Stats class: understanding height

There are few things more talked about during a basketball telecast than height. Len Elmore rambles aimlessly talking about 7-footers. Dick Vitale has his All-Airport teams. You couldn’t go five minutes of a Kentucky without hearing about how long Anthony Davis was. Height matters. It does.

But how?

Does it help on offense? On defense? Do you want tall guards, a big front line, or do you just need a nimble 7-0 guy in the middle and who cares if he has stone hands?

In his groundbreaking book Basketball on Paper, Dean Oliver attacked this idea. To determine a team’s average height he weighted each player by the number of minutes played. After all, why care about the huge Lithuanian on the end of the bench if he never plays?

Oliver looked at NBA teams and found that 20 of the best 25 offenses over a 25-year time-span were taller than the league average, as were 17 of the best 25 defenses. Conversely, looking at the worst performing teams, 8 of the worst 10 (and 14 of 25) offenses over that time-span were shorter than average, as were 17 of 25 defenses.

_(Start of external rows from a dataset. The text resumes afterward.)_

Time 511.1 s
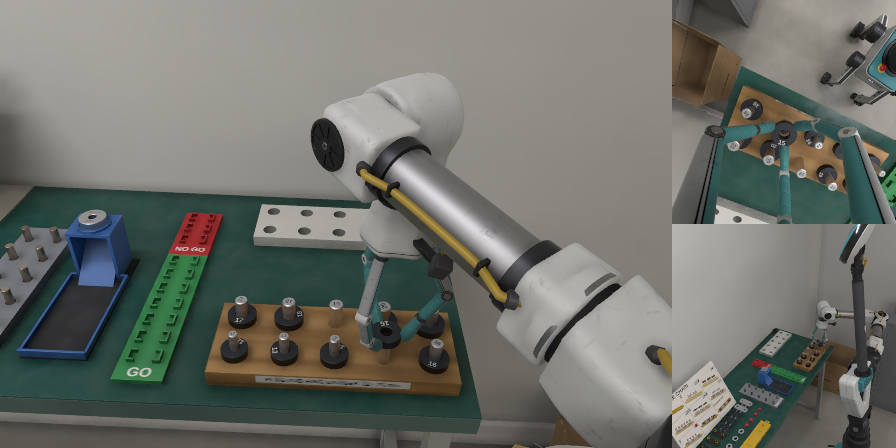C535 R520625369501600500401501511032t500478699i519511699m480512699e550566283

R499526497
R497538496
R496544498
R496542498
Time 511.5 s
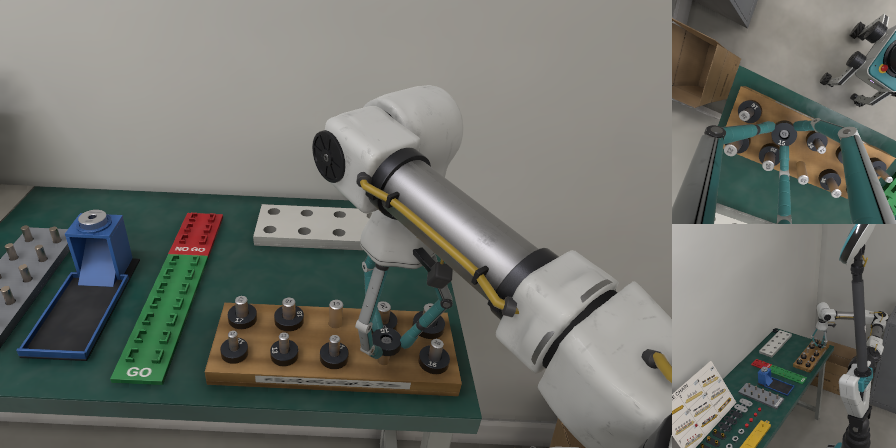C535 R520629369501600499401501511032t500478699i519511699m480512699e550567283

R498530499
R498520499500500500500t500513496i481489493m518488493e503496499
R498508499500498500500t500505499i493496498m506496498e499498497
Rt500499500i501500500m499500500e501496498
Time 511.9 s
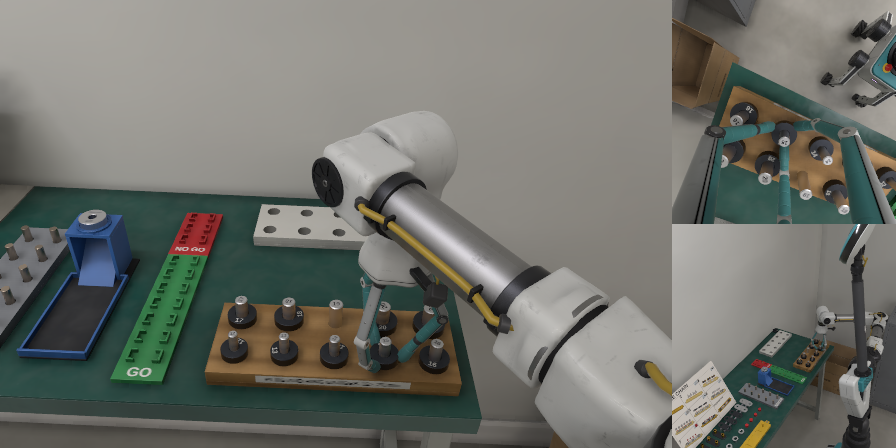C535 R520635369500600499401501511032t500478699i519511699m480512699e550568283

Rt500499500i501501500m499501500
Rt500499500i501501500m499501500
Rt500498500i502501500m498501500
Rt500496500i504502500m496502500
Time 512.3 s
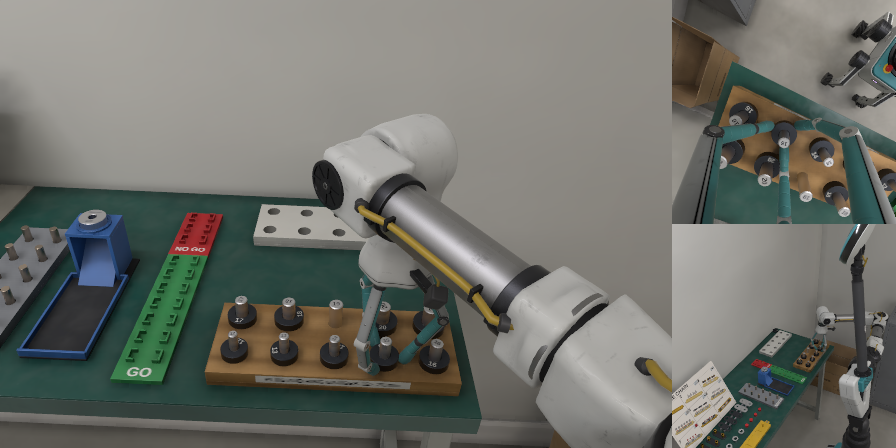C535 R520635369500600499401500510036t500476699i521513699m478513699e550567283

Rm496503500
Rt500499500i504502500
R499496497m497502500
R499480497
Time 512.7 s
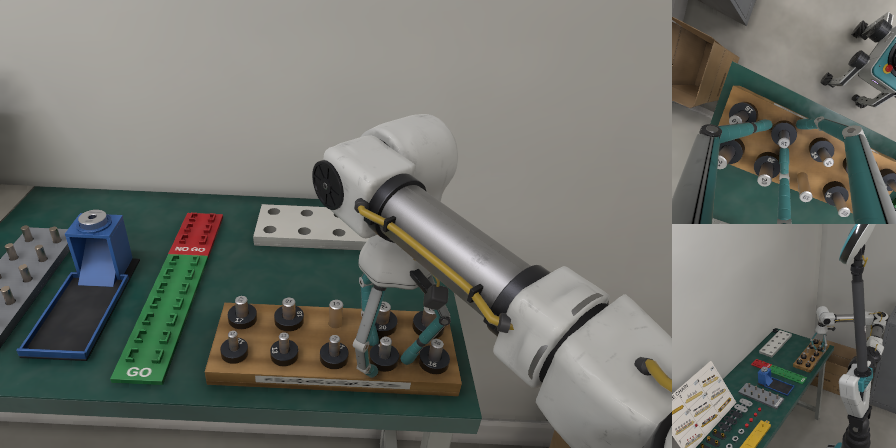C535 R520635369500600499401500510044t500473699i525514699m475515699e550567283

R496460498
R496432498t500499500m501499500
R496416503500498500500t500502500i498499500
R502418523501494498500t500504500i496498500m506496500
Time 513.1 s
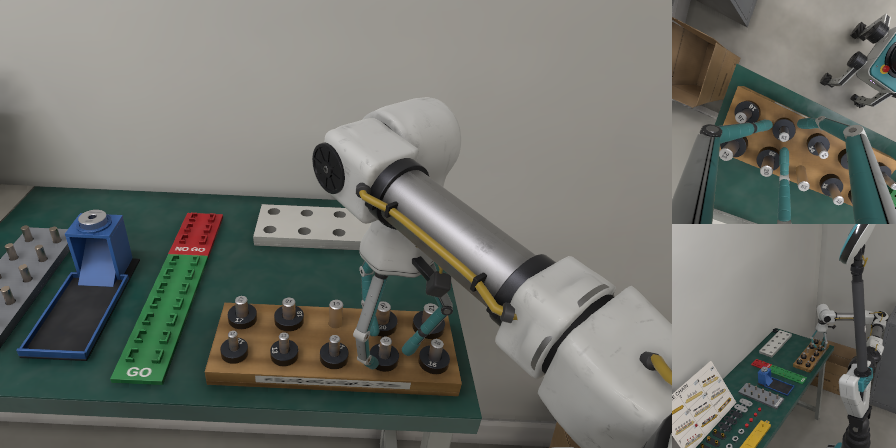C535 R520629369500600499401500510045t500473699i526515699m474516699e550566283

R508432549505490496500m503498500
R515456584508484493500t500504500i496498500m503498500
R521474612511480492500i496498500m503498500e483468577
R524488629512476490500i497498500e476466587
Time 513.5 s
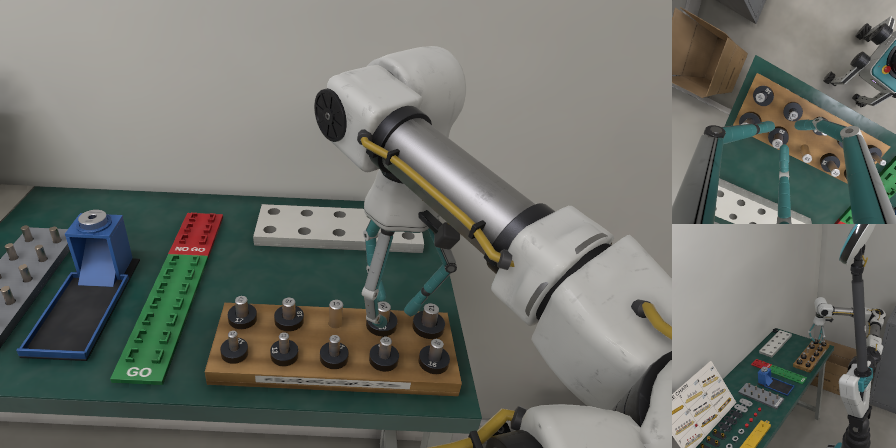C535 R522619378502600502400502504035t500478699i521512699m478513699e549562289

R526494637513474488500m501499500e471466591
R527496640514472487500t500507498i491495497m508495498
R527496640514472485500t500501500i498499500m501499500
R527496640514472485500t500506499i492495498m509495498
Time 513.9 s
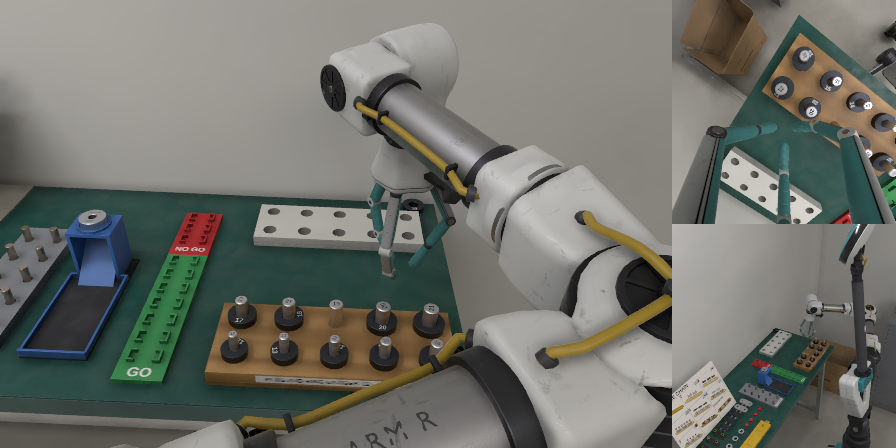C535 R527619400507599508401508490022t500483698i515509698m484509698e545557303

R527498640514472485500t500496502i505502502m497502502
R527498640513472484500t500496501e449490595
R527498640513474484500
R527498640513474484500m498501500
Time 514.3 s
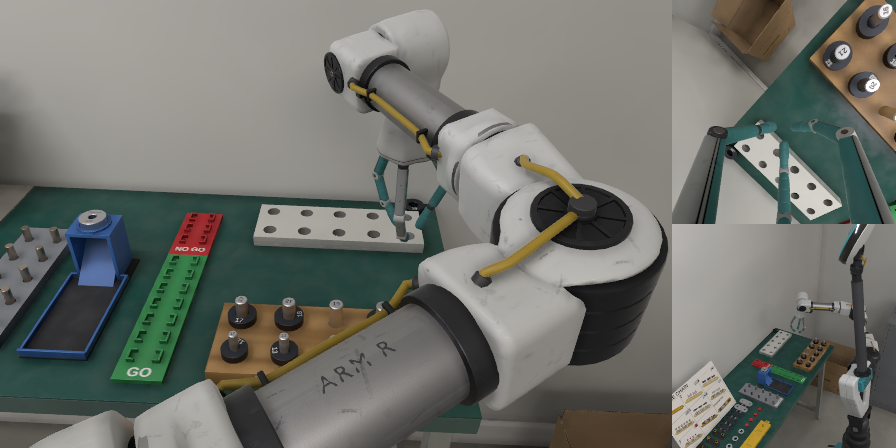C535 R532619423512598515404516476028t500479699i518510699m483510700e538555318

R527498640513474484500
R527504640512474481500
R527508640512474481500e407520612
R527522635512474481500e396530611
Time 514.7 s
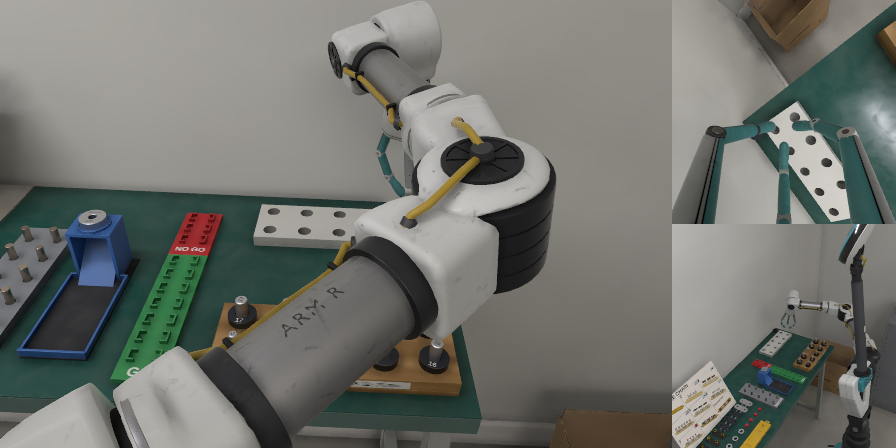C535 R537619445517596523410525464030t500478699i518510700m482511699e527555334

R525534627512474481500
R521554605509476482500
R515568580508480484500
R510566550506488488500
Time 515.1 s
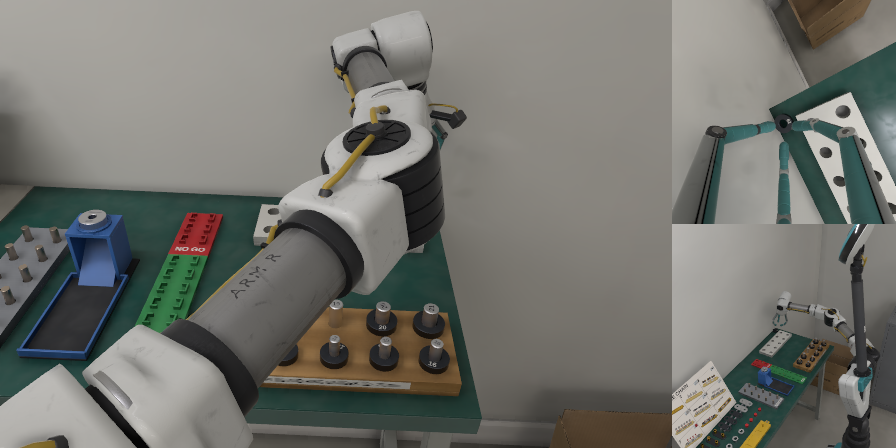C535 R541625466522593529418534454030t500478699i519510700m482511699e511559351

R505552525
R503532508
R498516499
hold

So clearly, height has an effect.

Ken Pomeroy took that analysis one step further at Basketball Prospectus and calculated correlation coefficients for height effect on offense and defense. He found that there is indeed an correlation, but it isn’t terribly strong (0.27 on offense, 0.38 on defense). So he set out on a quest to find a more meaningful statistic and ended up filtering height down to just the biggest players on the floor. Of 100% of any games minutes, he looked at those played by the tallest 40% of any teams players. He called this ‘effective height.’

And effective height, it turns out, has a much stronger correlation to what’s happening on the court – but only on the defensive end.

Remember that based on average height, tall players accounted for 14% of the variation in defensive play (0.38 correlation coefficient). But just looking at effective height, it accounted for 24% of the variation in blocked shots, 23% of the variation in 2-pt%, 20% of the variation in eFG%, and 18% of the variation in defensive efficiency.

So if your team is coached by someone who covets athletic 7-footers who don’t know what to do with the ball (I’m looking at you Leonard Hamilton), that’s alright – just stick them in the middle and surround them by guys who can score.